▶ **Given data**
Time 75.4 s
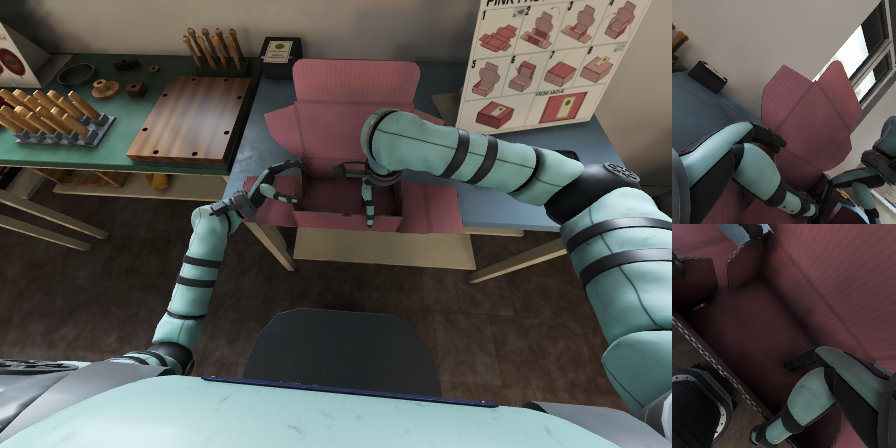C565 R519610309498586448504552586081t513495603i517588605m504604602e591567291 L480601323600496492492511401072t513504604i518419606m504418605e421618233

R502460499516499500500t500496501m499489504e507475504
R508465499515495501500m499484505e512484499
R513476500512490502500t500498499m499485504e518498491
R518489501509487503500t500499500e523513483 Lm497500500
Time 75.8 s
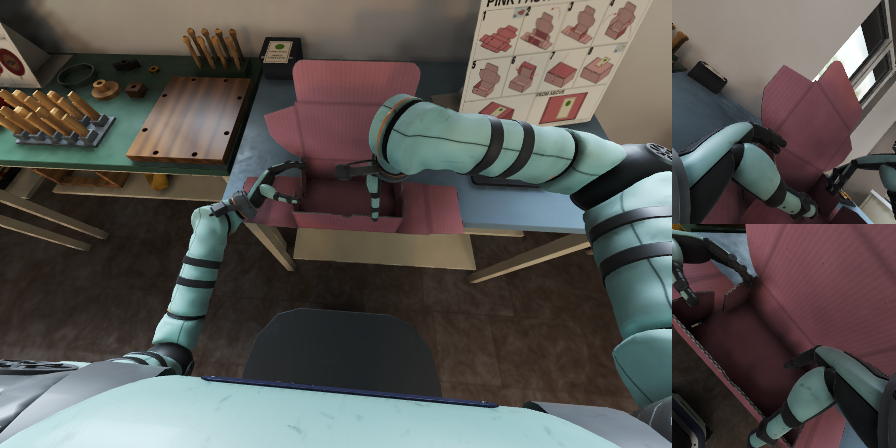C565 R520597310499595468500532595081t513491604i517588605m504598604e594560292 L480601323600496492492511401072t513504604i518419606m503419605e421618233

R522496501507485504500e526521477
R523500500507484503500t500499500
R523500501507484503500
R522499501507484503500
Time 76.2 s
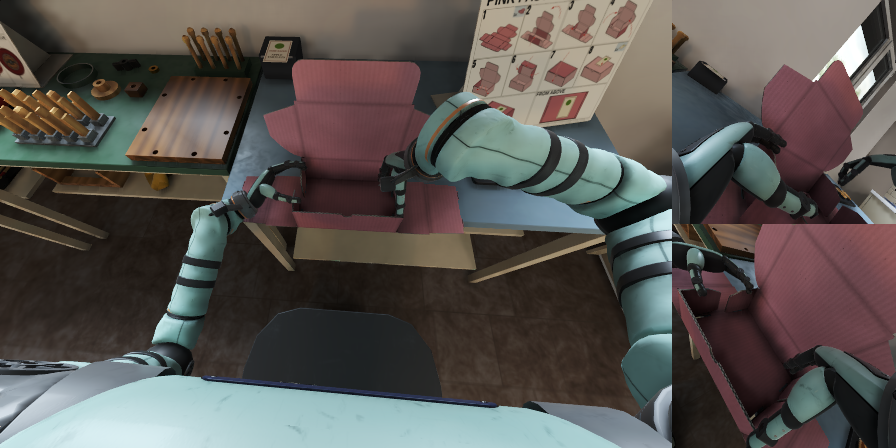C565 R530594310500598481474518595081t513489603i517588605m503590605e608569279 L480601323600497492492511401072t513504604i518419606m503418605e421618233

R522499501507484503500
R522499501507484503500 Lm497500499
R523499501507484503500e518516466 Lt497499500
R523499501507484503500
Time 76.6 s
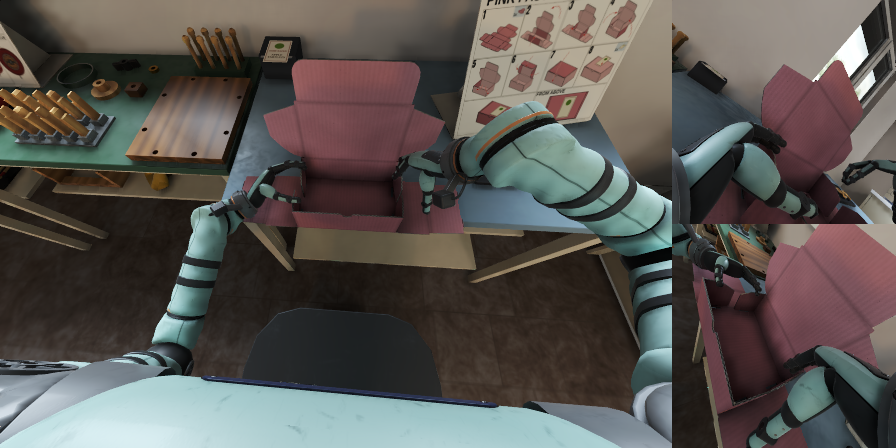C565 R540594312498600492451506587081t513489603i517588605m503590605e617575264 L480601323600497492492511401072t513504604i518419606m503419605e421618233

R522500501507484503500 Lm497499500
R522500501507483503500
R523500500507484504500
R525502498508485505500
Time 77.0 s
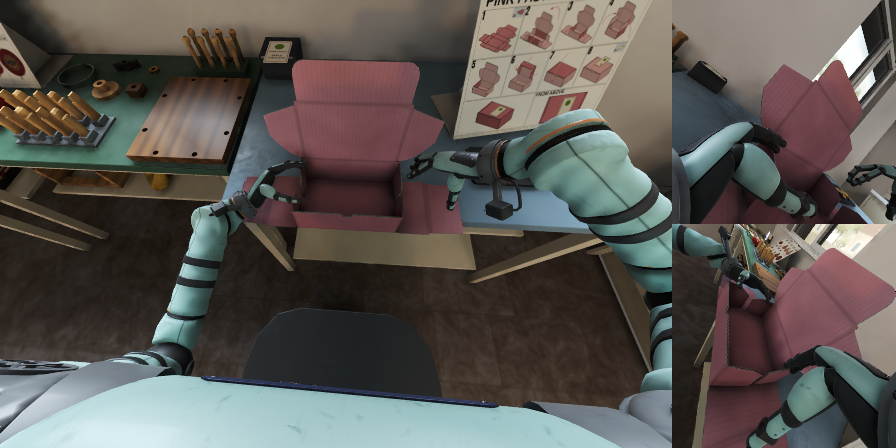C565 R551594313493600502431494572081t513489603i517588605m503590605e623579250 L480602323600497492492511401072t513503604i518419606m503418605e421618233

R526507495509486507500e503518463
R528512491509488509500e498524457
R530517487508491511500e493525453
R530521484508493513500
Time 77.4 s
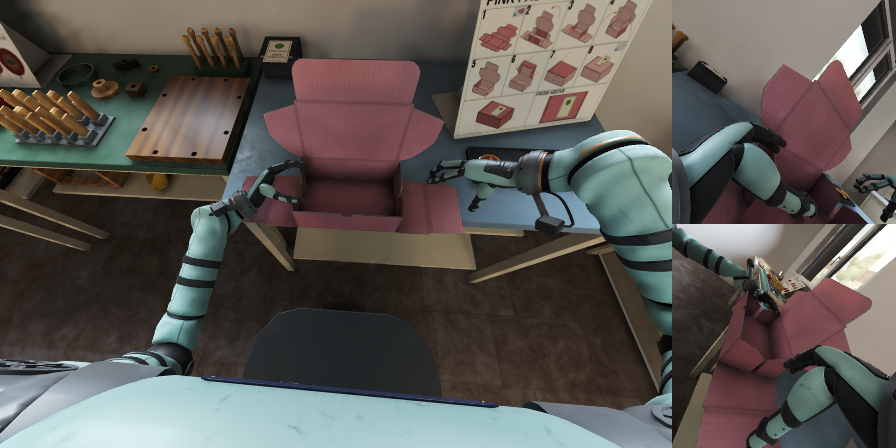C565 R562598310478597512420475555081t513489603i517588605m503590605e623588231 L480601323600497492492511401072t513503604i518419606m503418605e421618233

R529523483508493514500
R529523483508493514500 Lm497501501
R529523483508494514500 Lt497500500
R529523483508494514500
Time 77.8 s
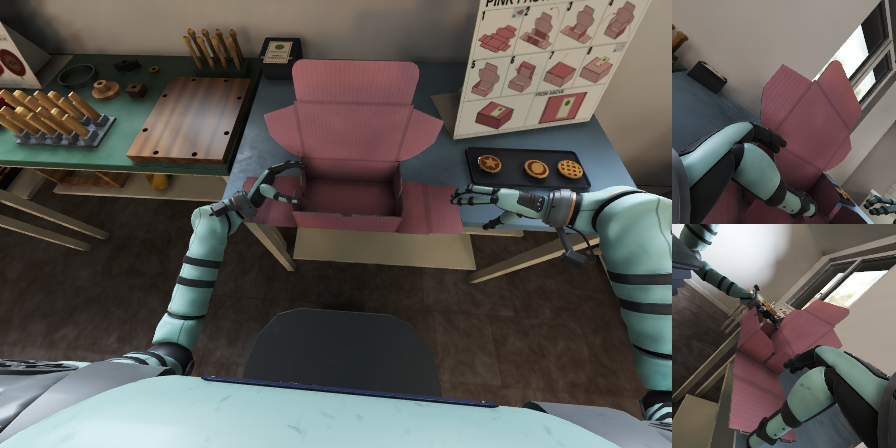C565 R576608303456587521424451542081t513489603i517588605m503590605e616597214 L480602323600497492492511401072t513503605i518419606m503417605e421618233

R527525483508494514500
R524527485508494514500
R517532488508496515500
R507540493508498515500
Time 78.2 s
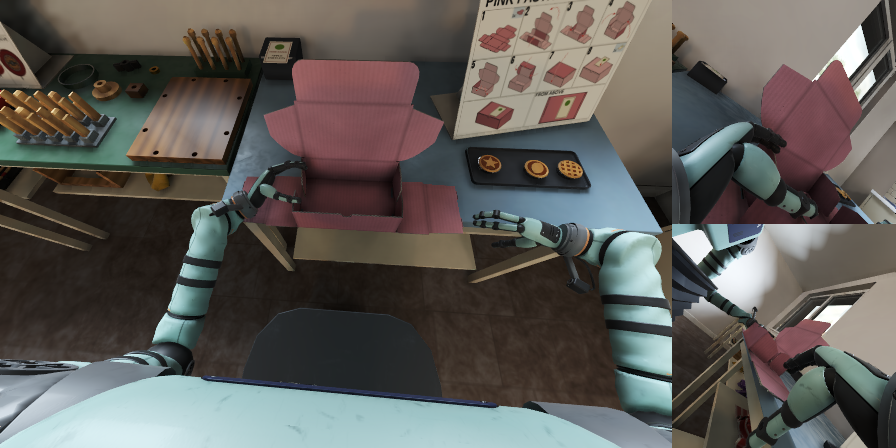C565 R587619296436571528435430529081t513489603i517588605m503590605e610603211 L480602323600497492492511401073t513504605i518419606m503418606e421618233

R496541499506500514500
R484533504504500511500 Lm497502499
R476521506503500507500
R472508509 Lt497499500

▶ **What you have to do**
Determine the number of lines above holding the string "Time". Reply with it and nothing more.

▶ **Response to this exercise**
8